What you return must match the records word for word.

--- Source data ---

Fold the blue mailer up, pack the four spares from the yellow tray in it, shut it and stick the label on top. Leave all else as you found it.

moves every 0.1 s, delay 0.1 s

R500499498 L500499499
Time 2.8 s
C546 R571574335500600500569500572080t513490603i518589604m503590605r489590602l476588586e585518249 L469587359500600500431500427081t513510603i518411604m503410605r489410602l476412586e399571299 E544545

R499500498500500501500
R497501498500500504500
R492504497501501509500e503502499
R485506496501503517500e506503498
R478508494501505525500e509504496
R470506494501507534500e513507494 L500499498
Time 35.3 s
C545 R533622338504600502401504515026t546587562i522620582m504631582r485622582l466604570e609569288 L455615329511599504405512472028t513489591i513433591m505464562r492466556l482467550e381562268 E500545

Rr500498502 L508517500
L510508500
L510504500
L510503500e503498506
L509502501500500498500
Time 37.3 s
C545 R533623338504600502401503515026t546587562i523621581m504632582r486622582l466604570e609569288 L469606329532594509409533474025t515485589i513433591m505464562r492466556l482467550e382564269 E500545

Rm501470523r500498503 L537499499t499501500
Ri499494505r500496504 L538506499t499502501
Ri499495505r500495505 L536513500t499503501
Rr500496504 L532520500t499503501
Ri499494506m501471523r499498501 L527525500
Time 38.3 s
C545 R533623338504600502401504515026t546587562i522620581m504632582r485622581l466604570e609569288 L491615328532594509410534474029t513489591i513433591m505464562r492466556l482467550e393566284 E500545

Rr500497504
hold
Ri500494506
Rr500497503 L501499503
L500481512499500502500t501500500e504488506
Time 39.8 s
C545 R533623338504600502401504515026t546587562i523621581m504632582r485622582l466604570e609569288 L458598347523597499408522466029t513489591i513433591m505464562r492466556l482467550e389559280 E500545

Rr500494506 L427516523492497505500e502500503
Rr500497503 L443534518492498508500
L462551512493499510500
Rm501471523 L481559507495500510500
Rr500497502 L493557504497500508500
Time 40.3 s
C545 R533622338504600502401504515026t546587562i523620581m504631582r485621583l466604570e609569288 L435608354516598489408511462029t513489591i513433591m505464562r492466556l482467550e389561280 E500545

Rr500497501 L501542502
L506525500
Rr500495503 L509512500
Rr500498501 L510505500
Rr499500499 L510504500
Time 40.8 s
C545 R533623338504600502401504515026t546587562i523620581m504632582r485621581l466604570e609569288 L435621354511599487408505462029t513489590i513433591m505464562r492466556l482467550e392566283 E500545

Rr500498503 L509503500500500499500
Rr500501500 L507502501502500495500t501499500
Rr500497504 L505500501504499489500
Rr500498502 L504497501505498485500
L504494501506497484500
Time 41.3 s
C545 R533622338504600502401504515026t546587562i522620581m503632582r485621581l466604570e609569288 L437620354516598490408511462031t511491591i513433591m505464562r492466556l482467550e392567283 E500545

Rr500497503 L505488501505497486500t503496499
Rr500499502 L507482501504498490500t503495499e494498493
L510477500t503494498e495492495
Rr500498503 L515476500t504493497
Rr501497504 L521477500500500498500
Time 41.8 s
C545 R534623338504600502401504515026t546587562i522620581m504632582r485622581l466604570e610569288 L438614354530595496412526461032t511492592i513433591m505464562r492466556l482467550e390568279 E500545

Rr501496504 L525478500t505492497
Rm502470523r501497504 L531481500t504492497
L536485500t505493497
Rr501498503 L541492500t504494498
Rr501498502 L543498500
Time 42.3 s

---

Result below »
Fold the blue mailer up, pack the four spares from the yellow tray in it, shut it and stick the label on top. Leave all else as you found it.

moves every 0.1 s, delay 0.1 s

R500499498 L500499499
Time 2.8 s
C546 R571574335500600500569500572080t513490603i518589604m503590605r489590602l476588586e585518249 L469587359500600500431500427081t513510603i518411604m503410605r489410602l476412586e399571299 E544545

R499500498500500501500
R497501498500500504500
R492504497501501509500e503502499
R485506496501503517500e506503498
R478508494501505525500e509504496
R470506494501507534500e513507494 L500499498
Time 35.3 s
C545 R533622338504600502401504515026t546587562i522620582m504631582r485622582l466604570e609569288 L455615329511599504405512472028t513489591i513433591m505464562r492466556l482467550e381562268 E500545

Rr500498502 L508517500
L510508500
L510504500
L510503500e503498506
L509502501500500498500
Time 37.3 s
C545 R533623338504600502401503515026t546587562i523621581m504632582r486622582l466604570e609569288 L469606329532594509409533474025t515485589i513433591m505464562r492466556l482467550e382564269 E500545

Rm501470523r500498503 L537499499t499501500
Ri499494505r500496504 L538506499t499502501
Ri499495505r500495505 L536513500t499503501
Rr500496504 L532520500t499503501
Ri499494506m501471523r499498501 L527525500
Time 38.3 s
C545 R533623338504600502401504515026t546587562i522620581m504632582r485622581l466604570e609569288 L491615328532594509410534474029t513489591i513433591m505464562r492466556l482467550e393566284 E500545

Rr500497504
hold
Ri500494506
Rr500497503 L501499503
L500481512499500502500t501500500e504488506
Time 39.8 s
C545 R533623338504600502401504515026t546587562i523621581m504632582r485622582l466604570e609569288 L458598347523597499408522466029t513489591i513433591m505464562r492466556l482467550e389559280 E500545

Rr500494506 L427516523492497505500e502500503
Rr500497503 L443534518492498508500
L462551512493499510500
Rm501471523 L481559507495500510500
Rr500497502 L493557504497500508500
Time 40.3 s
C545 R533622338504600502401504515026t546587562i523620581m504631582r485621583l466604570e609569288 L435608354516598489408511462029t513489591i513433591m505464562r492466556l482467550e389561280 E500545

Rr500497501 L501542502
L506525500
Rr500495503 L509512500
Rr500498501 L510505500
Rr499500499 L510504500
Time 40.8 s
C545 R533623338504600502401504515026t546587562i523620581m504632582r485621581l466604570e609569288 L435621354511599487408505462029t513489590i513433591m505464562r492466556l482467550e392566283 E500545

Rr500498503 L509503500500500499500
Rr500501500 L507502501502500495500t501499500
Rr500497504 L505500501504499489500
Rr500498502 L504497501505498485500
L504494501506497484500
Time 41.3 s
C545 R533622338504600502401504515026t546587562i522620581m503632582r485621581l466604570e609569288 L437620354516598490408511462031t511491591i513433591m505464562r492466556l482467550e392567283 E500545

Rr500497503 L505488501505497486500t503496499
Rr500499502 L507482501504498490500t503495499e494498493
L510477500t503494498e495492495
Rr500498503 L515476500t504493497
Rr501497504 L521477500500500498500
Time 41.8 s
C545 R534623338504600502401504515026t546587562i522620581m504632582r485622581l466604570e610569288 L438614354530595496412526461032t511492592i513433591m505464562r492466556l482467550e390568279 E500545

Rr501496504 L525478500t505492497
Rm502470523r501497504 L531481500t504492497
L536485500t505493497
Rr501498503 L541492500t504494498
Rr501498502 L543498500
Time 42.3 s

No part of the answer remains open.